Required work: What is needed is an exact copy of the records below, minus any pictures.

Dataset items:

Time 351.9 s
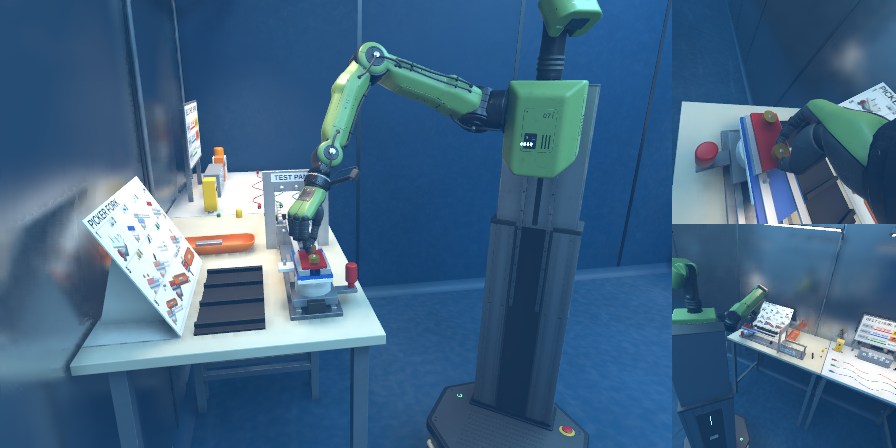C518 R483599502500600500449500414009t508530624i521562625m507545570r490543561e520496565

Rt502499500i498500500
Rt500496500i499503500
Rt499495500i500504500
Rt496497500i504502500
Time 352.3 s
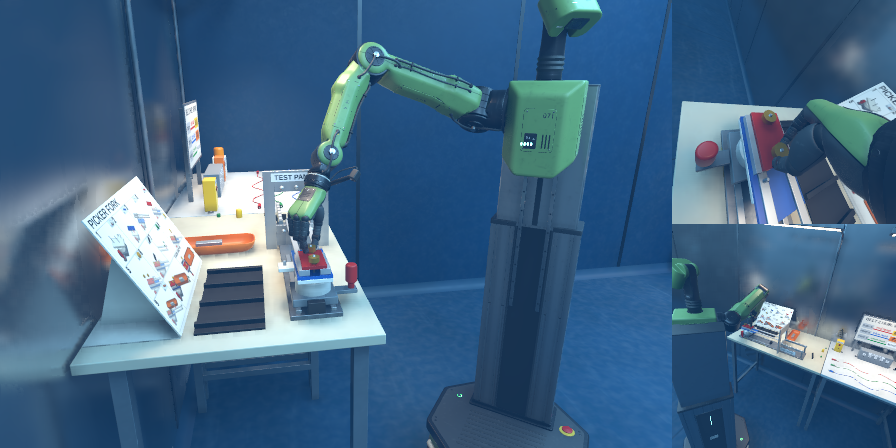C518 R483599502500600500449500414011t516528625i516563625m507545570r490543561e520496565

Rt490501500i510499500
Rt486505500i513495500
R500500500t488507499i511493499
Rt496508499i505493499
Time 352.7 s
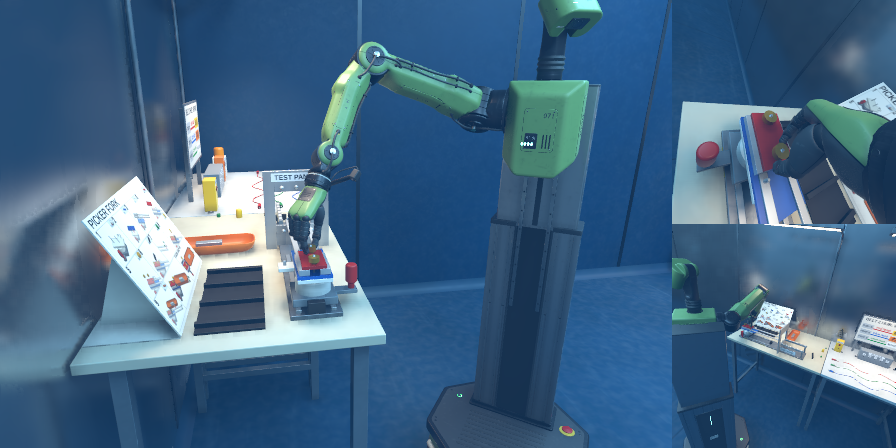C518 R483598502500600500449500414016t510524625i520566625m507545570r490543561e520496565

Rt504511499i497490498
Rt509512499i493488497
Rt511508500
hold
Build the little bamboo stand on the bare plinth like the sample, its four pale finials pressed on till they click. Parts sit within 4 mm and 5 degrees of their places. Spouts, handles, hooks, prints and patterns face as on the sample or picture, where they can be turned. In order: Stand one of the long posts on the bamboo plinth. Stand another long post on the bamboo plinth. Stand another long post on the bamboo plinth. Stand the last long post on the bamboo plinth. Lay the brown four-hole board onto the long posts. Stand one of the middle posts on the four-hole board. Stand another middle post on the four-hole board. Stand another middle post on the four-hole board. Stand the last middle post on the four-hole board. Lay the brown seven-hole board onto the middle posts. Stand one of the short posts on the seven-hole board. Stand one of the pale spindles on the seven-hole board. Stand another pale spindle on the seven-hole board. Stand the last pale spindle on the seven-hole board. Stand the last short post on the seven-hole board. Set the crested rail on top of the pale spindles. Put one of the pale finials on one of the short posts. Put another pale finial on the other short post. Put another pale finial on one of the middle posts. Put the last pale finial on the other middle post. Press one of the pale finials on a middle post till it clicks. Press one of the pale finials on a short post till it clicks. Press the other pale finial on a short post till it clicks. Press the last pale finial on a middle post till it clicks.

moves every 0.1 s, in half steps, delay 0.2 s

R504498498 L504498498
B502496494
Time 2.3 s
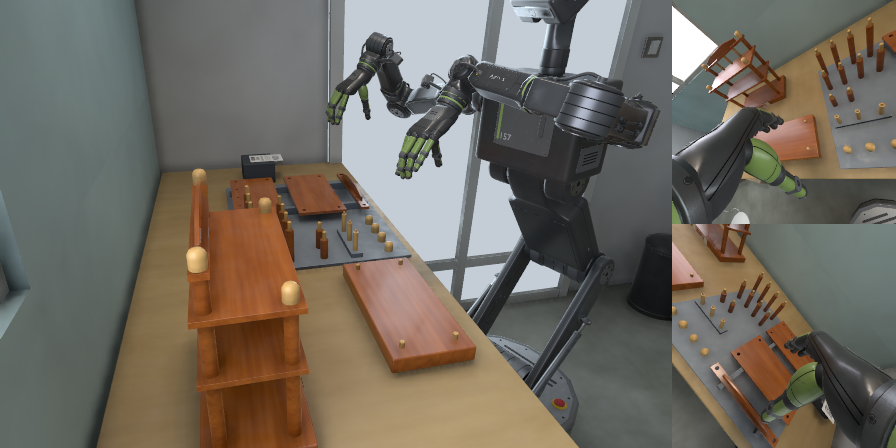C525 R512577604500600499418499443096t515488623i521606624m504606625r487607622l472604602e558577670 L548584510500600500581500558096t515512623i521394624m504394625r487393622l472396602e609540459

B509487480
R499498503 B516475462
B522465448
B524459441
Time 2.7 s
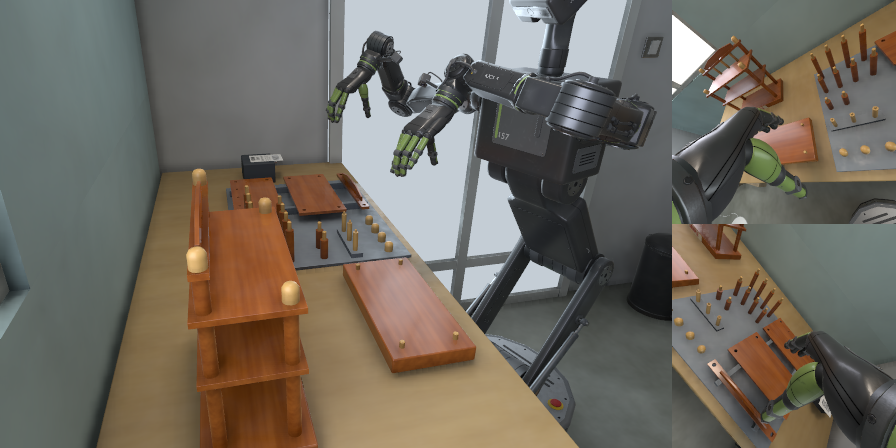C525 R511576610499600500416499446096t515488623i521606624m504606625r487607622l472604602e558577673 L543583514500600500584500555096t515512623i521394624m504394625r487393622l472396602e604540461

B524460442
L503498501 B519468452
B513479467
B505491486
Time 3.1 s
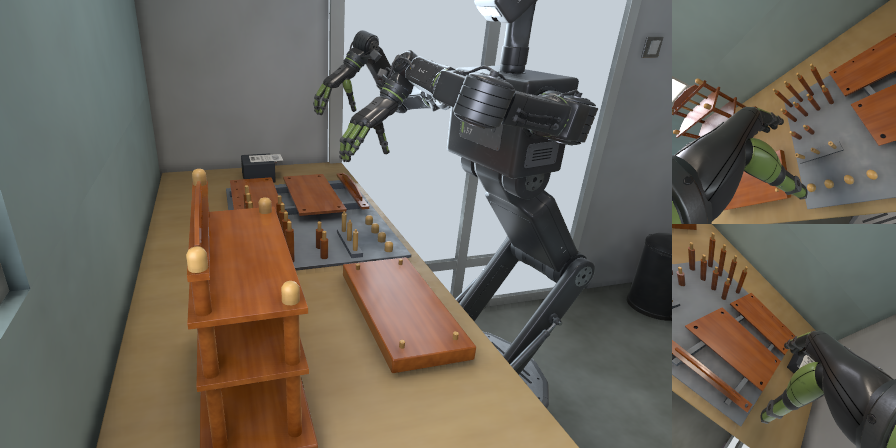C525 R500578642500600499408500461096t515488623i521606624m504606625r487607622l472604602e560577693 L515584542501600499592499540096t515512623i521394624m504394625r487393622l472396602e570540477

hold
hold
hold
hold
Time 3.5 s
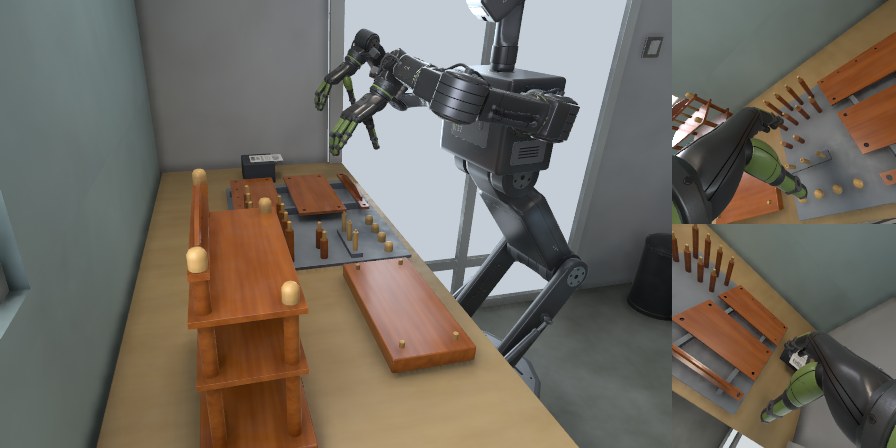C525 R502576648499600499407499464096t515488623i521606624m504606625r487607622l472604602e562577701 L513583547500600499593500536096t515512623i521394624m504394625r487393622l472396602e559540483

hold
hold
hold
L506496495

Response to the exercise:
Time 351.9 s
C518 R483599502500600500449500414009t508530624i521562625m507545570r490543561e520496565

Rt502499500i498500500
Rt500496500i499503500
Rt499495500i500504500
Rt496497500i504502500
Time 352.3 s
C518 R483599502500600500449500414011t516528625i516563625m507545570r490543561e520496565

Rt490501500i510499500
Rt486505500i513495500
R500500500t488507499i511493499
Rt496508499i505493499
Time 352.7 s
C518 R483598502500600500449500414016t510524625i520566625m507545570r490543561e520496565

Rt504511499i497490498
Rt509512499i493488497
Rt511508500
hold
Build the little bamboo stand on the bare plinth like the sample, its four pale finials pressed on till they click. Parts sit within 4 mm and 5 degrees of their places. Spouts, handles, hooks, prints and patterns face as on the sample or picture, where they can be turned. In order: Stand one of the long posts on the bamboo plinth. Stand another long post on the bamboo plinth. Stand another long post on the bamboo plinth. Stand the last long post on the bamboo plinth. Lay the brown four-hole board onto the long posts. Stand one of the middle posts on the four-hole board. Stand another middle post on the four-hole board. Stand another middle post on the four-hole board. Stand the last middle post on the four-hole board. Lay the brown seven-hole board onto the middle posts. Stand one of the short posts on the seven-hole board. Stand one of the pale spindles on the seven-hole board. Stand another pale spindle on the seven-hole board. Stand the last pale spindle on the seven-hole board. Stand the last short post on the seven-hole board. Set the crested rail on top of the pale spindles. Put one of the pale finials on one of the short posts. Put another pale finial on the other short post. Put another pale finial on one of the middle posts. Put the last pale finial on the other middle post. Press one of the pale finials on a middle post till it clicks. Press one of the pale finials on a short post till it clicks. Press the other pale finial on a short post till it clicks. Press the last pale finial on a middle post till it clicks.

moves every 0.1 s, in half steps, delay 0.2 s

R504498498 L504498498
B502496494
Time 2.3 s
C525 R512577604500600499418499443096t515488623i521606624m504606625r487607622l472604602e558577670 L548584510500600500581500558096t515512623i521394624m504394625r487393622l472396602e609540459

B509487480
R499498503 B516475462
B522465448
B524459441
Time 2.7 s
C525 R511576610499600500416499446096t515488623i521606624m504606625r487607622l472604602e558577673 L543583514500600500584500555096t515512623i521394624m504394625r487393622l472396602e604540461

B524460442
L503498501 B519468452
B513479467
B505491486
Time 3.1 s
C525 R500578642500600499408500461096t515488623i521606624m504606625r487607622l472604602e560577693 L515584542501600499592499540096t515512623i521394624m504394625r487393622l472396602e570540477

hold
hold
hold
hold
Time 3.5 s
C525 R502576648499600499407499464096t515488623i521606624m504606625r487607622l472604602e562577701 L513583547500600499593500536096t515512623i521394624m504394625r487393622l472396602e559540483

hold
hold
hold
L506496495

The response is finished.